Police Program Pickups for 2018

Police Program Pickups for 2018

By Brad Brewer

Since the departure of law enforcement’s beloved Crown Victoria (CVPI), the police vehicle manufacturers (OEMs) have done a remarkable job filling the void with an amazing cross section of new fleet vehicles that are better suited for today’s front-line policing duties. The men and women in blue whose jurisdiction may include some rough wilderness often too rugged for a sedan now have some much-needed options. All three OEMs make some great police products such as Dodge’s pursuit-rated sedan and GM’s pursuit-rated SUV. But the void that wasn’t being filled until now was the Police Pickup segment.
Sure, the law-enforcement fleet offerings have included F-150s, Chevy Silverados, and Ram 1500s before, but to date, none of these has been sufficiently battle-hardened to earn the coveted Pursuit rating. Ford, GM, and FCA Fleet all distinguish their law-enforcement offerings as either Pursuit or Special Service Vehicles, but there is no SAE or global Pursuit standard. Each OEM devises its own development targets.
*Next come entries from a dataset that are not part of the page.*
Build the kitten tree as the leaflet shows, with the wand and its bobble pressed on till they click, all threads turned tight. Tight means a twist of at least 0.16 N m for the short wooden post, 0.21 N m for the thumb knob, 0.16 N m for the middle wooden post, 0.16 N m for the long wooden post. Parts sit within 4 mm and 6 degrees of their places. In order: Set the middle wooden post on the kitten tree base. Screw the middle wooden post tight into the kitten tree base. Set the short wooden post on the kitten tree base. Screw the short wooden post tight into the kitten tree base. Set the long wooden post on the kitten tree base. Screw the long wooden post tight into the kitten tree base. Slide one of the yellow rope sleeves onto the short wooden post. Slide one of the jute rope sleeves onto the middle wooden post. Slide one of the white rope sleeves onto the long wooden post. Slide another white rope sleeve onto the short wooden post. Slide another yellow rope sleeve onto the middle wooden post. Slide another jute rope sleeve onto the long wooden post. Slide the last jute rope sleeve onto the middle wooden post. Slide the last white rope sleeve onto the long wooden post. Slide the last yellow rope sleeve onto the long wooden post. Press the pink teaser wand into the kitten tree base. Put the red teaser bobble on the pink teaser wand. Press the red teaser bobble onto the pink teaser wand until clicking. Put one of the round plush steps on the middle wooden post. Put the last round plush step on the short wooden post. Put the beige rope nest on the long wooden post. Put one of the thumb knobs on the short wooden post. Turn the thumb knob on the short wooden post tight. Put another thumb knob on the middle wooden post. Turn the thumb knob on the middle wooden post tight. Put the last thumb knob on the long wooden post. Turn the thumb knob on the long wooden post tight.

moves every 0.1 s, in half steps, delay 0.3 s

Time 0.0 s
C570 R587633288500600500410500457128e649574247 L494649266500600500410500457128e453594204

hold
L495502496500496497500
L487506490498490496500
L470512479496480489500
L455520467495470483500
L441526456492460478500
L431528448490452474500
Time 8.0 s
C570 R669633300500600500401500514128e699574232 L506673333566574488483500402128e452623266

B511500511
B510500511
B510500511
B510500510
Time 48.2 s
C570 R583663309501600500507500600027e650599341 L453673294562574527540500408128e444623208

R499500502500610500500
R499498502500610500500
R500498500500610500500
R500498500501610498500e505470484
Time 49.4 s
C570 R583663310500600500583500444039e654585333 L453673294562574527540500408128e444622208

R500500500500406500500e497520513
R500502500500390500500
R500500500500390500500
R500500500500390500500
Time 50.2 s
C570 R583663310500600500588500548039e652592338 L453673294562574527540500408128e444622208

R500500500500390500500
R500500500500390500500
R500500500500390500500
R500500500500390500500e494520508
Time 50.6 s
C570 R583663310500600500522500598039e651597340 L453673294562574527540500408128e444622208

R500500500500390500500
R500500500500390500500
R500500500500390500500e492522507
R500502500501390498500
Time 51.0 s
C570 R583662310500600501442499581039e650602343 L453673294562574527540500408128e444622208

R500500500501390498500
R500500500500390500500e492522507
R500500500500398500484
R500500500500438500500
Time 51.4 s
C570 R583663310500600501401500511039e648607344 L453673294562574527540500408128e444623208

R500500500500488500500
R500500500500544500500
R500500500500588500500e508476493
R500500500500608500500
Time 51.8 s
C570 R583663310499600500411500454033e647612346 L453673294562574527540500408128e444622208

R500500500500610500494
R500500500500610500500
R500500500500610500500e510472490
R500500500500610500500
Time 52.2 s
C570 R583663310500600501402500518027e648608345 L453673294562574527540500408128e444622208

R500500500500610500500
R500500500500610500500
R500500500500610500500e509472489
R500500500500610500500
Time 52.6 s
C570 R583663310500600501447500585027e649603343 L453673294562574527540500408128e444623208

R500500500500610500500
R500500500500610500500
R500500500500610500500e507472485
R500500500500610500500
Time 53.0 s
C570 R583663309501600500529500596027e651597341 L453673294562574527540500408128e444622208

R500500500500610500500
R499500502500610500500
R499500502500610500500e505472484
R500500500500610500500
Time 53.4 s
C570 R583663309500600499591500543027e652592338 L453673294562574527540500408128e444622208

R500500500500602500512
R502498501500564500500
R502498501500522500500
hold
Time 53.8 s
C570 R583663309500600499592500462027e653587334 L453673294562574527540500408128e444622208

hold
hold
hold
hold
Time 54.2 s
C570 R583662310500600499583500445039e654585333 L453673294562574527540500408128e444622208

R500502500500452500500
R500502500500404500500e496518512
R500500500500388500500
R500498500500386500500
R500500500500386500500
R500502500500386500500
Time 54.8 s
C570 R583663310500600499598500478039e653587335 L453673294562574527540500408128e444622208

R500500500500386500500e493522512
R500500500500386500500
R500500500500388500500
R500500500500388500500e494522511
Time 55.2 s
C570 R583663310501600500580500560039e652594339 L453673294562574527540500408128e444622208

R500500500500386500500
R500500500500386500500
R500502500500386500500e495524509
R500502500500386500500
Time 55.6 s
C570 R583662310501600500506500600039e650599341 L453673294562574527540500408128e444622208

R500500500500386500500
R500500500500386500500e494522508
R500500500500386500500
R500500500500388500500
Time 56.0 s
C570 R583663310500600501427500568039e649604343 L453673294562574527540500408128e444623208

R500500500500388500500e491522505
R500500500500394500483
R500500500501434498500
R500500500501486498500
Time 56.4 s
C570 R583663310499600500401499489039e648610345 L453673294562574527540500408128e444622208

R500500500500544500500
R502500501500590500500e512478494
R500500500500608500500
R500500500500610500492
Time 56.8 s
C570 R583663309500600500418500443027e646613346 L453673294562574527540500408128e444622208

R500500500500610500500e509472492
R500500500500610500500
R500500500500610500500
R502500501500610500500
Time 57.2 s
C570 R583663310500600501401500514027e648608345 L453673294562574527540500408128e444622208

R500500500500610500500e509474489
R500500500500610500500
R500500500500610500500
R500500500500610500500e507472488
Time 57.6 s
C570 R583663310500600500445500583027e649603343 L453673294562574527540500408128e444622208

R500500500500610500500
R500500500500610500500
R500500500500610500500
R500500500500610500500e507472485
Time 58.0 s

Usually, the test regimen involves hardening the powertrain, suspension, tires, wheels, and brakes to withstand prolonged high-speed, high-heat, severe-duty conditions.
The most widely accepted standard for this Pursuit qualification is successfully completing the annual Michigan State Police Vehicle Test and the Los Angeles County Car Test.
Ford Police Program Pickup: F-150 Police Responder
In the case of the F-150 Police Responder, the retail F-150 is already so rugged that the required improvements to achieve Pursuit status were minimal. The special calibrated suspension components and shocks were pulled from the FX4 off-road package, which also brings skidplates and hill-descent control. From there, the front anti-roll bar is stiffened slightly, and the front and rear brakes are upgraded for fade resistance with improved friction material, new coatings for the calipers, and silicon rubber dust boots on the caliper pistons; the rotor and caliper dimensions don’t change. The police tires are Goodyear Wranglers with DuPont Kevlar reinforcement, in size LT 275/65R18. They come wrapped around aluminum wheels because the roughly 7-inch-tall reinforced tire sidewalls are said to provide sufficient protection from wheel damage when running over curbs at high speed. No steel wheel alternative will be offered.
The police engine powering all F-150 Pursuit trucks will be the venerable 3.5-liter EcoBoost twin-turbo V-6 good for 375 hp and 470 lb-ft, the most horsepower and torque of any Pursuit-rated police vehicle. The engine internals and cooling system are unchanged; the only police upgrades are a 240-amp alternator to power all the lights and accessories, and meters to keep track of engine-on hours and engine-idle hours for maintenance purposes. Power gets routed through Ford’s new 10-speed automatic and a two-speed four-wheel-drive transfer case. The F-150 vehicle is capable of slightly over 6 seconds for 0 to 60 mph and a top speed above 100 mph, the electronic limit for the Police F-150 Responder.
According to Ford, the F-150 Police Responder has the largest interior passenger space of any Pursuit-rated vehicle (beating Chevy’s Tahoe PPV by 11.1 cubic feet), best payload (2,030 pounds), and best towing—the standard Class IV hitch can manage 7,000 pounds, with optional towing up to 10,700 pounds. For the interior, it gets a standard column shifter to free up console space for electronics. The heavy-duty cloth seats feature backrests that have lumbar side bolsters carved away to accommodate bulky equipment belts, and the front seatbacks have steel reinforcements for stab protection.
Potential customers clamoring for a Pursuit pickup include sheriff’s departments, border patrols, tribal police, and departments of natural resources, in addition to state and local jurisdictions in wilderness and mountainous areas. Hence, when the F-150 Police Responder goes on sale in the spring of 2018, Ford expects incremental sales over and above 2017’s 43,000 law enforcement sales—that represents 64 percent of the overall market, with Ford claiming a 69 percent share of the Pursuit market.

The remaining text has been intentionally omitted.